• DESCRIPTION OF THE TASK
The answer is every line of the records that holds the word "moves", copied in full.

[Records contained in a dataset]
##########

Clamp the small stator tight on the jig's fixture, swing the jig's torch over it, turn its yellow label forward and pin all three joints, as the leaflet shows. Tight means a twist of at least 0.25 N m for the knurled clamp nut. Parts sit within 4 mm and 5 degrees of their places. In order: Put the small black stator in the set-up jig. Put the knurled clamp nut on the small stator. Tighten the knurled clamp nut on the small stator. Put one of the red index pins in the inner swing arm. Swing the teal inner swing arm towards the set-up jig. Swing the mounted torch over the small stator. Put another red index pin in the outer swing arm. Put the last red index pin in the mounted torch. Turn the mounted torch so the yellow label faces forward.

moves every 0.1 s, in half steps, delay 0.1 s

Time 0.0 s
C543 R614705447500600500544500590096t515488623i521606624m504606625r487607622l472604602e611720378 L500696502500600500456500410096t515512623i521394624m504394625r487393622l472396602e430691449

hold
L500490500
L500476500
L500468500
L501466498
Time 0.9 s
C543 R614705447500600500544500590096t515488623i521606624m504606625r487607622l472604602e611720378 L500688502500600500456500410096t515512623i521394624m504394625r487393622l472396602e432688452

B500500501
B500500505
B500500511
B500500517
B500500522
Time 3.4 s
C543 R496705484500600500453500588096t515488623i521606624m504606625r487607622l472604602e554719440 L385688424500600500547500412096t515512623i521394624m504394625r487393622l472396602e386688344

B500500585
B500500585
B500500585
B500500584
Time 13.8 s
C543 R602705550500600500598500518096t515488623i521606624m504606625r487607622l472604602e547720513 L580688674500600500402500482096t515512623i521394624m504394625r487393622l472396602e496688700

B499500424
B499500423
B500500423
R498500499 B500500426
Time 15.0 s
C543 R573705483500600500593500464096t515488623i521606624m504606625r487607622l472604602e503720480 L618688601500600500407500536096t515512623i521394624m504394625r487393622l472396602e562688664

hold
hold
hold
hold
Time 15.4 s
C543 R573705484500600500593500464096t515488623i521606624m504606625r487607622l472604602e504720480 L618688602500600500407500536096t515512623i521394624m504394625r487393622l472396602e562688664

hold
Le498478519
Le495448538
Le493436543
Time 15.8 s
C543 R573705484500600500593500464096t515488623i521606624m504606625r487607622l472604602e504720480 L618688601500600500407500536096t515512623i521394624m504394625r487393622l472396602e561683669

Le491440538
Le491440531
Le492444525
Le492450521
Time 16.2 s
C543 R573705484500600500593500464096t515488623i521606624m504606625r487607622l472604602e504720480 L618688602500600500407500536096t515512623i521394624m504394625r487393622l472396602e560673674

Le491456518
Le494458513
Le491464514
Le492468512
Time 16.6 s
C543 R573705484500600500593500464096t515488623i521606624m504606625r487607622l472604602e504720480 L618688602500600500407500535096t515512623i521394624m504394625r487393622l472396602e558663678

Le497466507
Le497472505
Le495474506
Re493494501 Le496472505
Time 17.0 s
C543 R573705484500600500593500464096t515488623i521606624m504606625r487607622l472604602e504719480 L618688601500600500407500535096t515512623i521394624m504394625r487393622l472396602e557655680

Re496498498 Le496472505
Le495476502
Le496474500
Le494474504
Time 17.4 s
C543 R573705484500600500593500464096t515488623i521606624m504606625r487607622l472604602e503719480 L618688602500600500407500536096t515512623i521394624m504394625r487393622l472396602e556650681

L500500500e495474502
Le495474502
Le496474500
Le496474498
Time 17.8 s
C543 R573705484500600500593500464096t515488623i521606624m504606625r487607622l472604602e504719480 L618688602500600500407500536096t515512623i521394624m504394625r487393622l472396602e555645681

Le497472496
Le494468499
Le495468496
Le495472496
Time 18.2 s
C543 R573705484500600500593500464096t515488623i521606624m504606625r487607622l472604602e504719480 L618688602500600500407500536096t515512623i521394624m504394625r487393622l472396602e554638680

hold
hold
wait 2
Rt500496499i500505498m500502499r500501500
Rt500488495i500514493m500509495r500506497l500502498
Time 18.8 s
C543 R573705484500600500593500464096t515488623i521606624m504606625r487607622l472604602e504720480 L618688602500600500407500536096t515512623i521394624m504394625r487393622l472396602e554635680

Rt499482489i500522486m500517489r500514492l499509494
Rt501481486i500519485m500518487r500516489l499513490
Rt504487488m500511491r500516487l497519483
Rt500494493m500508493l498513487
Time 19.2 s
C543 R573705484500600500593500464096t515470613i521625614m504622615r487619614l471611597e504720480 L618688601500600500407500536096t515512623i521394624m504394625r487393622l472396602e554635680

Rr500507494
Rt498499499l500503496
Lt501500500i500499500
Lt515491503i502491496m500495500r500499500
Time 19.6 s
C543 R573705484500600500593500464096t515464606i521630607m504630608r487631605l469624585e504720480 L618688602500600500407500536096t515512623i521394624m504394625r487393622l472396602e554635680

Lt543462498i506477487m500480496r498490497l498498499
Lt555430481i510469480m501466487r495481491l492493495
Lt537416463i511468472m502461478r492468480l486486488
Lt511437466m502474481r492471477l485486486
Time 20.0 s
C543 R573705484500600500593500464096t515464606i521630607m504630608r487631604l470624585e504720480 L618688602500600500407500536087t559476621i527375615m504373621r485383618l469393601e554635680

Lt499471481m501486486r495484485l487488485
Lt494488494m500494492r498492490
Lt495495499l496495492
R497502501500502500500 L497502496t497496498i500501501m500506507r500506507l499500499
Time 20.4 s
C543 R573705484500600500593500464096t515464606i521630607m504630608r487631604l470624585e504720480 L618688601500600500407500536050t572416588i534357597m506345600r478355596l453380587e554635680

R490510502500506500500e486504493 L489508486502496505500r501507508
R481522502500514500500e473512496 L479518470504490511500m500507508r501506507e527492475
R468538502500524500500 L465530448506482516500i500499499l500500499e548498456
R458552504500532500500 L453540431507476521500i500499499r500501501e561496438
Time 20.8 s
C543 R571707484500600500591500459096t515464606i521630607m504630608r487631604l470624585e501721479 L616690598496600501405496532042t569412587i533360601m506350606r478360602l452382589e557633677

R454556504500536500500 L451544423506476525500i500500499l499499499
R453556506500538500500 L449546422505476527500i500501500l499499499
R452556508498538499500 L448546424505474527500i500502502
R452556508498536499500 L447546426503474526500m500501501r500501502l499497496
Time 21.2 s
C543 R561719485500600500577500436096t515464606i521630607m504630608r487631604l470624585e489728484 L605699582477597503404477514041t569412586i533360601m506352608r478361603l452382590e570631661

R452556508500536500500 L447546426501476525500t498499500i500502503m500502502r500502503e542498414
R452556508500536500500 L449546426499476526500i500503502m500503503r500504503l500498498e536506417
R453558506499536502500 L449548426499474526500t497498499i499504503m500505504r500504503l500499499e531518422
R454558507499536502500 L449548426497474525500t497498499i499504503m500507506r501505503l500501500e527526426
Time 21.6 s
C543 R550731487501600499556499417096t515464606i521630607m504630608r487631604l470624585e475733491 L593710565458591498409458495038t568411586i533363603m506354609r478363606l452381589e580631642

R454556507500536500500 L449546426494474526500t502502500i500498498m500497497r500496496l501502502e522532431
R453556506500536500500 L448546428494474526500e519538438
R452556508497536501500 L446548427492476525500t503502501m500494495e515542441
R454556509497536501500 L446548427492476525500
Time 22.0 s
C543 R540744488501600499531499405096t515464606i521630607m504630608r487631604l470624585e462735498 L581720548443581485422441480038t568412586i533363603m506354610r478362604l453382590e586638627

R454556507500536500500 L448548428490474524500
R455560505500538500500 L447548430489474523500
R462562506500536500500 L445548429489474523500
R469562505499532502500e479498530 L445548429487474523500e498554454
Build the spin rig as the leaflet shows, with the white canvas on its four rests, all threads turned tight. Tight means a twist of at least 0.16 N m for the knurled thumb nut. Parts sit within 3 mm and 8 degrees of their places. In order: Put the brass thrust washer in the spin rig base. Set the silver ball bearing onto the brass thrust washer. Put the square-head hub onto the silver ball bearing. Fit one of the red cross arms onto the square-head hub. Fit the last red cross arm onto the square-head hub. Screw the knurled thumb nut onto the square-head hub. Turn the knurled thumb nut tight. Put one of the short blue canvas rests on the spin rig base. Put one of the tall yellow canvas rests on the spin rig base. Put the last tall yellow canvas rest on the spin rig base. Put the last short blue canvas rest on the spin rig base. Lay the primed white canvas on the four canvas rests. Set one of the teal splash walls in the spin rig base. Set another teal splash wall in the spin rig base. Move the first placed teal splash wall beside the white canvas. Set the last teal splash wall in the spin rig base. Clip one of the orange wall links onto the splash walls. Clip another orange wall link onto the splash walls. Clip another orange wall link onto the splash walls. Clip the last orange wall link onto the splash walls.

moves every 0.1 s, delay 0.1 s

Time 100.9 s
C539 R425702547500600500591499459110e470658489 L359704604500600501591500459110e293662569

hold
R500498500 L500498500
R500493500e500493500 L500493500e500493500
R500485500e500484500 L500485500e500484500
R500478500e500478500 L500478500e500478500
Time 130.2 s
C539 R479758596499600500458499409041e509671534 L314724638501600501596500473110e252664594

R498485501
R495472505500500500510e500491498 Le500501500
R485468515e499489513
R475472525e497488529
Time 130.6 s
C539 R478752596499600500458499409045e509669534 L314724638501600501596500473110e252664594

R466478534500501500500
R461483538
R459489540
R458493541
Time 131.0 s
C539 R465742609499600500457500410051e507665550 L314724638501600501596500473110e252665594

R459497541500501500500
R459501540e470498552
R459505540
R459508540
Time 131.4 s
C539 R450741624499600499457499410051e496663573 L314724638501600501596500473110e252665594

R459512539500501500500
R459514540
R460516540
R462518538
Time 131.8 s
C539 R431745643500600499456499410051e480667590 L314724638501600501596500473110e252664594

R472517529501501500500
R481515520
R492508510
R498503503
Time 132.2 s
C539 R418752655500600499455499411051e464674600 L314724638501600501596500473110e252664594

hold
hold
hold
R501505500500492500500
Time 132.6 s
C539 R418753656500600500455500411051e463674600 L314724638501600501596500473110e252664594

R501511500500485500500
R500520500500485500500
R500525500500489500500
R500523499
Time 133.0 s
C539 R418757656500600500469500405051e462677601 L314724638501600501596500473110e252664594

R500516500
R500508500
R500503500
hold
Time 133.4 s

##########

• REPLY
moves every 0.1 s, in half steps, delay 0.1 s
moves every 0.1 s, delay 0.1 s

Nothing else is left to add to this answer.